At Get Blazy marketplace, every product in our selection is sourced from reputable manufacturers and lab-tested for purity and compliance. We understand that for CBD retailers and entrepreneurs, documentation is not just paperwork. It is protection. Our team curates products with traceability and legal standards in mind, so you can build your business on a foundation that holds up to scrutiny. Whether you are stocking CBD tinctures, gummies, vape products, or topicals, Get Blazy gives you access to fully vetted options that align with current federal and state requirements. Stop guessing and start sourcing with confidence.
Frequently asked questions
What is the difference between hemp-derived and marijuana-derived CBD for compliance?
Hemp-derived CBD contains no more than 0.3% THC on a dry-weight basis and can be lawful under federal law, while marijuana-derived CBD exceeds that threshold and is federally restricted under the Controlled Substances Act.
Is it federally legal to add CBD to foods or supplements?
No. The FDA currently prohibits adding CBD to conventional foods or marketing it as a dietary supplement in interstate commerce due to the FD&C Act drug-exclusion framework.

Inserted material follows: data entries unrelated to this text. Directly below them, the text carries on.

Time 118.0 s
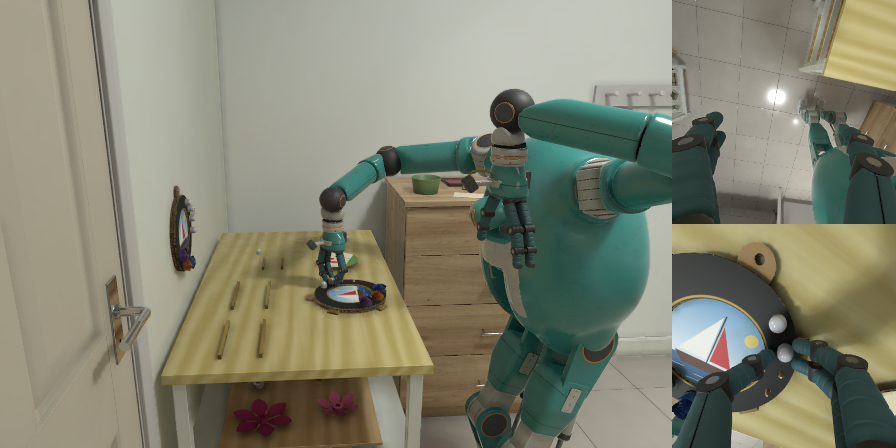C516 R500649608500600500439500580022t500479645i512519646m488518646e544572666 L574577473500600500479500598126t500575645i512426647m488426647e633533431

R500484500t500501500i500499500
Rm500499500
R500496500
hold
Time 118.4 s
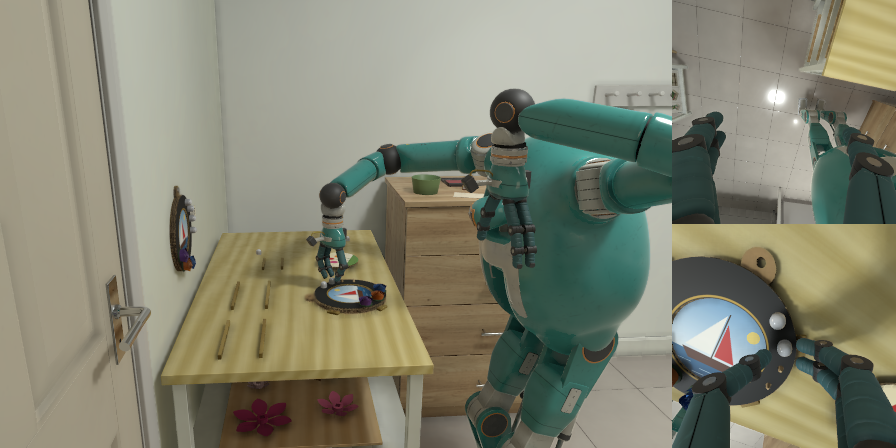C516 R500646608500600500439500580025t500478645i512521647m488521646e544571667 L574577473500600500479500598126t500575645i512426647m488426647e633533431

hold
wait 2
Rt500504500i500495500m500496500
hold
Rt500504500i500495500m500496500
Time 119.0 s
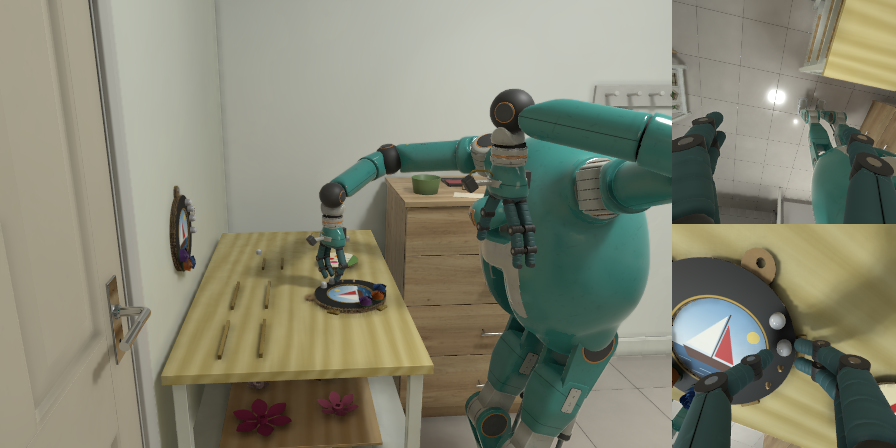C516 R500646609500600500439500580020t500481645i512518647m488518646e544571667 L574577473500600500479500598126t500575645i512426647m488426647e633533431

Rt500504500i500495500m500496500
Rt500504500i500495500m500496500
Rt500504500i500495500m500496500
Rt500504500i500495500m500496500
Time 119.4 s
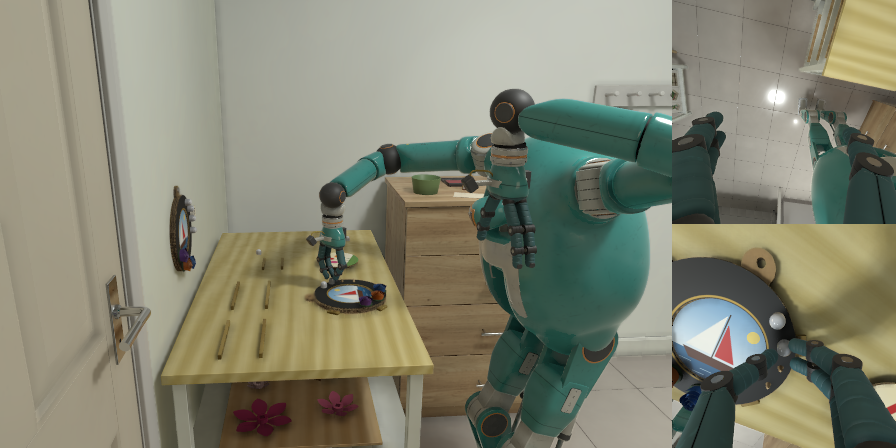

What labeling elements are often required for CBD products at the state level?
States may require COA links, THC content, and contaminant disclosure along with batch numbers, age restriction notices, and FDA evaluation status disclaimers on product labels.
How often do CBD compliance rules change?
Rules can shift frequently at both federal and state levels, and keeping a change-tracking process for both federal definitions and state regulations is critical for any retailer operating across multiple markets.
Do I need a separate license to sell CBD products in each state?
Many states require specific registrations or licenses, and state-level operational requirements such as manufacturing registration and age verification mandates vary significantly by jurisdiction.